Herrick had said this so often that he believed it, and his voice was bitter with reproach. "You see it's not so bad so long as you don't want with your whole soul to do something else. It's the knowing and not being able to get at it that's hell."
Jean remembered her hatred of teaching and the misery of that last college year. And she had only known what she hated and not at all what she wanted. What was it that this man wanted so much that the thought of it changed his voice and made him seem suddenly older? She longed to ask, but felt that he had expected her to understand and she did not want to fail him. The next moment he answered it himself.
"Several years ago I mapped out a novel and I've never had time to start it. I can't work sneaking moments. I'd have to have a straight sweep—and so I don't start it. But it gnaws there just the same."
"'Gnaws.' That's exactly what things do when they have no outlet."
He turned quickly. "Do you write, too?"
"No."
"But there's something you want to do.
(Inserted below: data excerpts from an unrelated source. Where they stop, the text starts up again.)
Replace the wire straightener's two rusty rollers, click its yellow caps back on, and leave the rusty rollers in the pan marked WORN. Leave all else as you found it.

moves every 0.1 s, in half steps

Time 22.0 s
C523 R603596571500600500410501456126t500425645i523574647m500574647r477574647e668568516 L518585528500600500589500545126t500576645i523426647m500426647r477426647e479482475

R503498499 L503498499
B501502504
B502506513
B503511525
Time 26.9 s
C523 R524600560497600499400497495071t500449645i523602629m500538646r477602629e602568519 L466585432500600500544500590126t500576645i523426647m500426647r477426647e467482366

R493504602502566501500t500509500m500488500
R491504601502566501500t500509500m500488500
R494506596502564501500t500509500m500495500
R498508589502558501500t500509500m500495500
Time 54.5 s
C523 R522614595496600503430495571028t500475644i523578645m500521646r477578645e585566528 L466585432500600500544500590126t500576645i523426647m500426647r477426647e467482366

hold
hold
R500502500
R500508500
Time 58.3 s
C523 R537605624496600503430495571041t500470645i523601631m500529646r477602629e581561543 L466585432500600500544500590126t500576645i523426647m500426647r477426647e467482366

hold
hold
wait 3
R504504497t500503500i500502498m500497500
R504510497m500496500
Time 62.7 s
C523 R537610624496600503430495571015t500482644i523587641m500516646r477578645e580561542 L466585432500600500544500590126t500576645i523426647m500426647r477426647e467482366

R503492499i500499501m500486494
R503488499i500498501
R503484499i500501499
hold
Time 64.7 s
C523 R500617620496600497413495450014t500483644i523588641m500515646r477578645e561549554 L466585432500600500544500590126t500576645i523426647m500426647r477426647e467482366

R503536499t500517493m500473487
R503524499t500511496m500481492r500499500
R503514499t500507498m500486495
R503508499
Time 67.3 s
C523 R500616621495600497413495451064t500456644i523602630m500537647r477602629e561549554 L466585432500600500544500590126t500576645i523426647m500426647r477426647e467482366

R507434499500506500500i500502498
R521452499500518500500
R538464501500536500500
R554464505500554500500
You couldn't understand if there weren't."
Jean shook her head. "It's mostly concerned with not wanting to do things. I have no special talent."
"How do you know? Have you tried anything?"
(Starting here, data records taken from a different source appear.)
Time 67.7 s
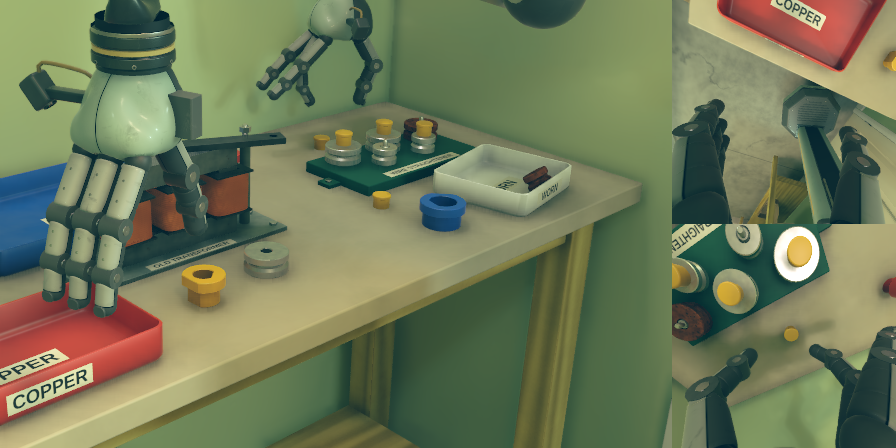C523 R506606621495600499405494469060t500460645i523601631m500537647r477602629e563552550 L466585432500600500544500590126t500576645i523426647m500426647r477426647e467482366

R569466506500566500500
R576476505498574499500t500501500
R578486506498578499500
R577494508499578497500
The irritation at her modesty was flattering. Jean flushed.
"No. But I have no faith in hidden genius. I'm twenty-four, you know, and it would have showed before this."
Herrick felt that she would have confessed to thirty-four just as readily. Her frankness repelled him.
"I don't know about that. I don't believe that we all instinctively know what we want to do. Most of us have to live some time and be hurt a lot before we find out very much about ourselves."
"I suppose we do," she said humbly.
Herrick thrilled at the note in Jean's voice. But he went on in the same serious way as if he were being forced almost against his judgment to let Jean into his confidence.
"For years the longing to get things down on paper haunted me, but I only knew that I was miserable and felt stifled. It wasn't till I came to the city, here, that the puzzle suddenly fitted into place." He stopped and made a quick sweeping gesture with both hands. "Wouldn't it be great to get all this, all the heat and noise and mud and life, to get the whole hot, seething pain on paper! God, what a picture!"
Something came into Jean's throat and hurt.
"It would be glorious." She felt that Herrick had been granted a fineness of spiritual vision she could never hope for. It coarsened her that she had seen only the dirt and squalor of the vice, while the man beside her had grasped something beneath that linked it up with reality even as they both knew it, a kind of cosmic unity too finely toned for her ears.
"You must do it. You must. Don't let an impulse like that die. It's worth any sacrifice, anything. Can't you really get at it?"
Herrick looked quickly away. "Perhaps," he said shortly, "some day, if the conditions are right, I may."
He did not take Jean's arm again and in a few moments they came to an old loft building with a dark, yawning entry.
"Here we are." They turned into the blackness, and Jean felt it close about them.